А тут что за занятие? Зыбкое, непостоянное. Странный господин Извольский сегодня радуется клочку материи, завтра — тому, что нашёл в стене горшки, замурованные для звукового резонанса, и пустой тайник. Ладно бы! Но теперь он готов прыгать от радости, что в очередном особняке — котором уже из обследованных? пятом? нет, шестом — не оказалось ни особого зала, ни тайника. Что это означает? Что он ищет? Зачем? А самое плохое — что впереди — никакой ясности.
Поиски рано или поздно кончатся. Положим, особняков, в которые господина Извольского согласятся впустить для исследований их хозяева, арендаторы или агенты по сдаче внаём, в Москве ещё полно. Но комиссия по изучению старой Москвы, для которой старается Алексей Кондратьевич, преследует определённую цель, о которой Николаю ничего не ведомо. Сделав своё дело, господин хороший думать забудет о помощнике.
Осенью Николаю всё равно придётся искать постоянную работу…
— Тут всё. Идём во флигель. Для очистки совести надо и его на всякий случай осмотреть, — бодро распорядился Алексей Кондратьевич.
— Что мы ищем-то? — осведомился Николай, не двинувшись с места и по-прежнему глядя в пол.
Господин Извольский опешил.
В сущности, Николай понимал, что злится несправедливо, и примирительно добавил:
— Обойные гвозди опять нужны? Чёрный штоф? Сказали бы, что ищем, я б тоже смотрел. Может, вы не заметите, а я найду.
Алексей Кондратьевич почему-то ухмыльнулся, а потом и вовсе рассмеялся. И как это понимать?
Как внезапно развеселился, так же внезапно господин Извольский стал серьёзен.
— Ты прав. Пора рассказать тебе. Я и сам собирался. Не думай, тут нет никакой тайны. Есть секрет, но тебе я, пожалуй, могу его доверить.

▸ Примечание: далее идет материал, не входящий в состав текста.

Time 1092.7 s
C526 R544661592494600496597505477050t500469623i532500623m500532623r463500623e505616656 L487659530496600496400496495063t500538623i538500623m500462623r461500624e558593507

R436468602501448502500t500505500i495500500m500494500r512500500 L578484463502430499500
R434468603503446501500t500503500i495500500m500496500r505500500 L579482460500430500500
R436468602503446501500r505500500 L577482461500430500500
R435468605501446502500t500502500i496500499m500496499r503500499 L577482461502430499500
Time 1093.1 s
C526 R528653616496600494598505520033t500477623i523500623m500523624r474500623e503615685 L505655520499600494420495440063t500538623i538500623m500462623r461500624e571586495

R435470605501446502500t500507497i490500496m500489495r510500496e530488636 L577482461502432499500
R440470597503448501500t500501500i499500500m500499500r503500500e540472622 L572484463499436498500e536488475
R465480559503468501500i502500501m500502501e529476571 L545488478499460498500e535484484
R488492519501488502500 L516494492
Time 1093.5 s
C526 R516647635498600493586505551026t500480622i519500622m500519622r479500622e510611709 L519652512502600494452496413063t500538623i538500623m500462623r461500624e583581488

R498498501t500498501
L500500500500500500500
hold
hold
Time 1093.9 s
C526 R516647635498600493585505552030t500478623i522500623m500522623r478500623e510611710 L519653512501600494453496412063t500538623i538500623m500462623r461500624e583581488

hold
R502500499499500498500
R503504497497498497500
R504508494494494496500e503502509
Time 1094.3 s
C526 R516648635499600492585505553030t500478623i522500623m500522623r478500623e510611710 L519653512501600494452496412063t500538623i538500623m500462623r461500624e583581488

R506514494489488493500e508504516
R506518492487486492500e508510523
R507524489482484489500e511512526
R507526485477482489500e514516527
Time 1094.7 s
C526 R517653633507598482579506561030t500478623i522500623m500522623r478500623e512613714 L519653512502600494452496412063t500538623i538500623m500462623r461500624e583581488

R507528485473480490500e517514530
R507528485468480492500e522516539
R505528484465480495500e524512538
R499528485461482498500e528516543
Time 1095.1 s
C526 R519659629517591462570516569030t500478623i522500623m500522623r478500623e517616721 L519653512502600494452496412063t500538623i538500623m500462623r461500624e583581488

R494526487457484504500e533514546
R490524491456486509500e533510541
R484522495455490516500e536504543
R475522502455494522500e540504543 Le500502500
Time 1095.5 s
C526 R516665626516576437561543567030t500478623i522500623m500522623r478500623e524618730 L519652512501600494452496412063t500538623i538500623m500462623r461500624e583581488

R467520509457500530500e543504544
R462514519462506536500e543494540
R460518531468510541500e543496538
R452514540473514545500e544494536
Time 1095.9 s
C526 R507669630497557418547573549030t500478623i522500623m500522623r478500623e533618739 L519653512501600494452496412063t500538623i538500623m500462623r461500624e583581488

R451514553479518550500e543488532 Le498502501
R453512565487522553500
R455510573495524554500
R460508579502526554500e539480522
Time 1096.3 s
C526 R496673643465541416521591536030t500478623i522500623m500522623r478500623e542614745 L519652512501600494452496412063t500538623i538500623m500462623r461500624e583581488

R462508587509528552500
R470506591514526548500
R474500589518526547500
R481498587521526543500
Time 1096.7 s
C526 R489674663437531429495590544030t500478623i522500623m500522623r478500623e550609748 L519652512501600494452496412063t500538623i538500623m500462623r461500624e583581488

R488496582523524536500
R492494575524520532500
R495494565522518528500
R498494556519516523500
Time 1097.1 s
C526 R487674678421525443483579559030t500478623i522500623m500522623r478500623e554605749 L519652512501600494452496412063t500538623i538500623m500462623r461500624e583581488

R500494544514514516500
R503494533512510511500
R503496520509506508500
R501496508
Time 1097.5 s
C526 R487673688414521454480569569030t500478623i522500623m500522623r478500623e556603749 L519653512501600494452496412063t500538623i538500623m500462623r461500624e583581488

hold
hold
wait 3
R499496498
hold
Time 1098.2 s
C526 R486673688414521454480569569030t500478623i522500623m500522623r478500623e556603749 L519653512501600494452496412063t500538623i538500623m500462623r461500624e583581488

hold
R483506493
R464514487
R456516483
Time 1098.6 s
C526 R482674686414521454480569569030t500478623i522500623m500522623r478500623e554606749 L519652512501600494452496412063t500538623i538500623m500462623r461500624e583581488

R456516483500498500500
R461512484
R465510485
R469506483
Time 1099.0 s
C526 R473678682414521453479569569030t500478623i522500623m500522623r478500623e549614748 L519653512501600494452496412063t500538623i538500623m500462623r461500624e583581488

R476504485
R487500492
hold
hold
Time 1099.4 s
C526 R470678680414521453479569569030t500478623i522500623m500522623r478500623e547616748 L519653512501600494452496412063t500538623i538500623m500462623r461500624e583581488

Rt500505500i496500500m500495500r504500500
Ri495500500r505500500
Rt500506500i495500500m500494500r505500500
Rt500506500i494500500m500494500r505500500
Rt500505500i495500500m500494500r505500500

Николай, хотя и обрадовался, что скоро его посвятят в смысл изысканий, промолчал. Если Алексей Кондратьевич потребует, он даст слово сохранить услышанное в секрете. Однако к чему навязываться с обещаниями, пока никто их не испрашивает?
— Мы сейчас закончим здесь, — продолжил господин Извольский, — а после пойдём поедим где-нибудь и поговорим.
— Сюда я обычно хожу обедать, когда бываю в Кремле по делам службы. Далековато. До дому ещё дальше, но можно бы успевать, а для чего? Бывал здесь?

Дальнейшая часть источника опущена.